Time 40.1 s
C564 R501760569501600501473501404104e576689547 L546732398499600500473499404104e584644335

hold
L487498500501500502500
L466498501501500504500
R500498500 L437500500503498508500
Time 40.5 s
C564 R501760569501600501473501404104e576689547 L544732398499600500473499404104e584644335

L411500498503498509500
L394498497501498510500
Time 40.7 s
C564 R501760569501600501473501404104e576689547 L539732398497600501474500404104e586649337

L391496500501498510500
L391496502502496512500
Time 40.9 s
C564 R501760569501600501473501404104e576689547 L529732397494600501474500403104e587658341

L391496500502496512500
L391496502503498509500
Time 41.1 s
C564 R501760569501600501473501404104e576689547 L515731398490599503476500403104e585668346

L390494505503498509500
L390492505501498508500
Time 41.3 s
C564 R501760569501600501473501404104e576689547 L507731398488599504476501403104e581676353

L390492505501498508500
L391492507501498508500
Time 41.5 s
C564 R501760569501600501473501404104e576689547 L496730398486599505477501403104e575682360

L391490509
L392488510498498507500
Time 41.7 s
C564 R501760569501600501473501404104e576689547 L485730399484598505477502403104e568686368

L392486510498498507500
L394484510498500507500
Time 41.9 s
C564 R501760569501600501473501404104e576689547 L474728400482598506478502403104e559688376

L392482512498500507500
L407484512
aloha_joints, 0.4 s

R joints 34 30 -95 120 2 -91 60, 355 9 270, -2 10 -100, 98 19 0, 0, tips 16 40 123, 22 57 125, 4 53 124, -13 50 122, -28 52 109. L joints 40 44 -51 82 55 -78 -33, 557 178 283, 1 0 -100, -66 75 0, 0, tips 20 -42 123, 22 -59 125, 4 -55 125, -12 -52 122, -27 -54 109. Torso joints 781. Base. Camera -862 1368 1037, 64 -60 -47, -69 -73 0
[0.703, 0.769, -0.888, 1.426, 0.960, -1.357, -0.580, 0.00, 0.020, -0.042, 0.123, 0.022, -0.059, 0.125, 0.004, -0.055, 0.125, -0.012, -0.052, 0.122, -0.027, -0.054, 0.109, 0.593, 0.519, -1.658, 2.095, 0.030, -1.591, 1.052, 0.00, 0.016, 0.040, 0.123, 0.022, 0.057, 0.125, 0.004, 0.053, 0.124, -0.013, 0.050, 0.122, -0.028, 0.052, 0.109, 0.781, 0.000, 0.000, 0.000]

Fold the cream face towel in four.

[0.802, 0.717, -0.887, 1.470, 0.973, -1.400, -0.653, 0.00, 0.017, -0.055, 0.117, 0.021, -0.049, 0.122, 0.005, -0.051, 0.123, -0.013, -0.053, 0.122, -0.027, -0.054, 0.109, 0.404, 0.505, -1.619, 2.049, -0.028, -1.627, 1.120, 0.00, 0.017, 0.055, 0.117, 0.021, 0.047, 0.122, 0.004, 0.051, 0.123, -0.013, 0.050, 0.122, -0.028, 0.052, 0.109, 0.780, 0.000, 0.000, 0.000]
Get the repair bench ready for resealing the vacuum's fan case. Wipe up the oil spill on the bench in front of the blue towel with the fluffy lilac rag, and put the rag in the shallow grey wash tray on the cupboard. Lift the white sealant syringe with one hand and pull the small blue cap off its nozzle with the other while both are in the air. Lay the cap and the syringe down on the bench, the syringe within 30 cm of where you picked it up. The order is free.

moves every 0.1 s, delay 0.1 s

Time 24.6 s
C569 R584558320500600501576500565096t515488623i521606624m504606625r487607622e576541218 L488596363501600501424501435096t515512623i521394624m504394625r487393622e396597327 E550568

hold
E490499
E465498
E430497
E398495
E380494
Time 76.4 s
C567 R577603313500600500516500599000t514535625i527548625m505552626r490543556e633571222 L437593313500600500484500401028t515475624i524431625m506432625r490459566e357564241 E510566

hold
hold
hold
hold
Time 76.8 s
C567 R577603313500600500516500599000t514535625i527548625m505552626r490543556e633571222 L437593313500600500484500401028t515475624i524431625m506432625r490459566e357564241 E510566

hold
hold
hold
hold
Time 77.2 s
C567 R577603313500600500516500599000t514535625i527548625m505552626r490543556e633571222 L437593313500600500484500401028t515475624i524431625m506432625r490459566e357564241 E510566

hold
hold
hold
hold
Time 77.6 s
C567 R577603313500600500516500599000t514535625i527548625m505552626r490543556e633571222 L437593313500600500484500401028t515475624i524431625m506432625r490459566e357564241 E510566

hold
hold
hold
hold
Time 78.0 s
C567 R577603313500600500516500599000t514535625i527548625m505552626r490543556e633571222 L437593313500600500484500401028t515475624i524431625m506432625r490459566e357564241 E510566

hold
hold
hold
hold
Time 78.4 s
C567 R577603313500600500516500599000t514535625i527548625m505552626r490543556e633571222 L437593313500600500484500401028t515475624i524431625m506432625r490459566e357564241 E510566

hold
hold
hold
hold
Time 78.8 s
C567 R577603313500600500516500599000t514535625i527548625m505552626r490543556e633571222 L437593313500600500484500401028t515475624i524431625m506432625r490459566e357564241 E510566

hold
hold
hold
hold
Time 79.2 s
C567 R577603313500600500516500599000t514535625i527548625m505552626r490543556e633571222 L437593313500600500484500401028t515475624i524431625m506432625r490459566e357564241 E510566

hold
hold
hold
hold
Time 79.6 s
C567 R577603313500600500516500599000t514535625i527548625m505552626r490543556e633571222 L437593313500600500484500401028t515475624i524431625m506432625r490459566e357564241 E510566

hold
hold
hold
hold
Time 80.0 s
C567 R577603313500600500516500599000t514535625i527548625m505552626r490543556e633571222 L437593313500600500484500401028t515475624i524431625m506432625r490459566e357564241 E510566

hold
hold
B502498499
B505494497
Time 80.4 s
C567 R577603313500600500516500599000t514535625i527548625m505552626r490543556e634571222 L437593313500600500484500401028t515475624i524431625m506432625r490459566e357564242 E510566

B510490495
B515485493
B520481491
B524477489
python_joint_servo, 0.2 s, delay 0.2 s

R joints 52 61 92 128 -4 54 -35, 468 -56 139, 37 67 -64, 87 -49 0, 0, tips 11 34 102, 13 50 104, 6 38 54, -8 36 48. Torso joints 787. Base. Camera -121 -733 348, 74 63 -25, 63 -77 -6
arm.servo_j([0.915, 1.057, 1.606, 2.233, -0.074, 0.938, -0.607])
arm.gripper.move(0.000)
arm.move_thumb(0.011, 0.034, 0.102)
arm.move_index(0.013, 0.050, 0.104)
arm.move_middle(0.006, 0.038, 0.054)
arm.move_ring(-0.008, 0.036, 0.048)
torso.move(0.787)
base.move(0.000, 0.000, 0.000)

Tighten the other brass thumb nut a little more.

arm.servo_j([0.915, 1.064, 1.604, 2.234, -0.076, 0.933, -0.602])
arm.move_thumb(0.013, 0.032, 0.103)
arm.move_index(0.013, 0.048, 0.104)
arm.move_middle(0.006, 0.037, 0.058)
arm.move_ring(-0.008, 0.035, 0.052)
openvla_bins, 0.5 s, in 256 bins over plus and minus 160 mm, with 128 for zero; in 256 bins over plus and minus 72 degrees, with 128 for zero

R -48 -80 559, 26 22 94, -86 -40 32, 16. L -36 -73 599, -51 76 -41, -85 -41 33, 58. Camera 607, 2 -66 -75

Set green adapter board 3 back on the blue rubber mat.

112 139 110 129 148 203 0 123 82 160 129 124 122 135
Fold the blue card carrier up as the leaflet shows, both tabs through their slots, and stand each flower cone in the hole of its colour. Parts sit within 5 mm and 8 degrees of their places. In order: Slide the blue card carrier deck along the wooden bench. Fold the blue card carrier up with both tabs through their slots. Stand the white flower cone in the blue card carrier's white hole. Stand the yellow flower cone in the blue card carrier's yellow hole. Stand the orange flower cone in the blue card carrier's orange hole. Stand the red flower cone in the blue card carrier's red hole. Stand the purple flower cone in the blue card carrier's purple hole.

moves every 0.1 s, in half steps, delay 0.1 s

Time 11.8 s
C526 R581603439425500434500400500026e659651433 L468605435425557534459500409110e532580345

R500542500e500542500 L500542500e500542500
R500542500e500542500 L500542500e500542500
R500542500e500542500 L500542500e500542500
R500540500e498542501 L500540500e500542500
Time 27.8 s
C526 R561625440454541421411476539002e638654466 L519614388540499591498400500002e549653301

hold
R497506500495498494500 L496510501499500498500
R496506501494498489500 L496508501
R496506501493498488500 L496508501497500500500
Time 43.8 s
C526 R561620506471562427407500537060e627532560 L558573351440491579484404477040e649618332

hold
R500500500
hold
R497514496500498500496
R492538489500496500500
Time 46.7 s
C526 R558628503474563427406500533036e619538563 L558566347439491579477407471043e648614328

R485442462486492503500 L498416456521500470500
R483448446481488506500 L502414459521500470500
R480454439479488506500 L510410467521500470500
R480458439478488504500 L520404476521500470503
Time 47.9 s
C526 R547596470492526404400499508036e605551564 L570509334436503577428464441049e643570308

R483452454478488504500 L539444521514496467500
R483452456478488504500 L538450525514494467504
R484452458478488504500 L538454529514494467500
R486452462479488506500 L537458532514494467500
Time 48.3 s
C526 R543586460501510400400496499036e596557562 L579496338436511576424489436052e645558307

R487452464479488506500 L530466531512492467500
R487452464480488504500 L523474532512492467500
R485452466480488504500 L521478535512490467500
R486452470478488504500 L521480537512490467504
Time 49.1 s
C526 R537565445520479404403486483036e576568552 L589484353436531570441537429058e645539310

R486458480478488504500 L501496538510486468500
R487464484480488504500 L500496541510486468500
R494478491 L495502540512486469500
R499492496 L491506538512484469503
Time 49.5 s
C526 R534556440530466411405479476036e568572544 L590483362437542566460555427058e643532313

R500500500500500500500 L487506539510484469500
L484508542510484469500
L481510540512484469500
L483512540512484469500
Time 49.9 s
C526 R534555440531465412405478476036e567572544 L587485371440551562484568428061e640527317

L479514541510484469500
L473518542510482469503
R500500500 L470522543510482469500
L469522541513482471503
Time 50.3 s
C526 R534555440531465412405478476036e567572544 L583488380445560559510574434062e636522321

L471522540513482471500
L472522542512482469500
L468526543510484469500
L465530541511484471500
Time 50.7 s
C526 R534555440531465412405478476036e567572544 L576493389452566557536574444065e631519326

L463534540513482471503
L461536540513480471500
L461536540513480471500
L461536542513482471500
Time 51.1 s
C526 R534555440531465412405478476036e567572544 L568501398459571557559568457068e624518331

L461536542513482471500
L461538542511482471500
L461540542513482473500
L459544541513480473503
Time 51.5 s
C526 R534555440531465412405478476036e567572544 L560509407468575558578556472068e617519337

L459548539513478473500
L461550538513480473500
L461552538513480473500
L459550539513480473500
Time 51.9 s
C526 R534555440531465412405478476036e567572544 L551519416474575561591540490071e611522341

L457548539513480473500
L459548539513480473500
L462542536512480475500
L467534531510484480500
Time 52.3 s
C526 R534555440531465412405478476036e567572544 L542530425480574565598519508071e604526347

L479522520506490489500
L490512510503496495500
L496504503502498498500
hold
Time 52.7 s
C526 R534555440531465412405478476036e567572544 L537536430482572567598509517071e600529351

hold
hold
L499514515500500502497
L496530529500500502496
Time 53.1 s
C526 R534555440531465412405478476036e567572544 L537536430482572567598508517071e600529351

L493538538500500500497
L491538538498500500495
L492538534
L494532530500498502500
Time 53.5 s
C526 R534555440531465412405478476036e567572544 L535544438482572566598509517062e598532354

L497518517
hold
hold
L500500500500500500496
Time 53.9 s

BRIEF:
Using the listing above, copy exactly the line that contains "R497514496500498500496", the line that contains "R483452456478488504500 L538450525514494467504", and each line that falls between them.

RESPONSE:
R497514496500498500496
R492538489500496500500
Time 46.7 s
C526 R558628503474563427406500533036e619538563 L558566347439491579477407471043e648614328

R485442462486492503500 L498416456521500470500
R483448446481488506500 L502414459521500470500
R480454439479488506500 L510410467521500470500
R480458439478488504500 L520404476521500470503
Time 47.9 s
C526 R547596470492526404400499508036e605551564 L570509334436503577428464441049e643570308

R483452454478488504500 L539444521514496467500
R483452456478488504500 L538450525514494467504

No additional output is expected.